We have provided the first genetic assessment of the Norfolk Island feral chickens and have identified that two possible mtDNA sources (haplogroups D and E) have contributed to their genetic make-up. We suggest that the proposed European origin of that population requires further investigation, while providing evidence that Island Southeast Asia/Pacific chickens have made a genetic contribution to this feral population. Furthermore, we found a discrete geographical distribution of haplotypes in Island Southeast Asia and the Pacific region, which provides a useful genetic signature for assessing the contribution of chickens from this region to specimens of unknown origin.
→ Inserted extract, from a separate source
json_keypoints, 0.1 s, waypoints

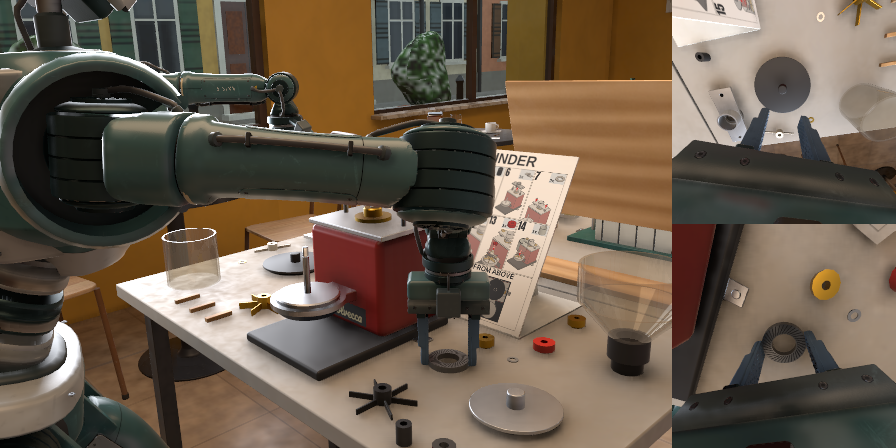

Further studies, particularly focusing on chickens from Southeast Asia, the Pacific, and Australasia, could evaluate the diversity of coding genes associated with particular phenotypic traits (e.g. skin, plumage and eggshell colour and features of the comb and wattles). In addition, genome-wide SNP analyses can be used to provide a more comprehensive understanding of the genetic diversity and origins of different populations. In view of the worldwide interest in the characterisation and conservation of poultry resources and their role in emerging diseases, it is important to investigate the genomic diversity and immunological fitness of chickens from Indonesia and the Pacific, including Norfolk Island.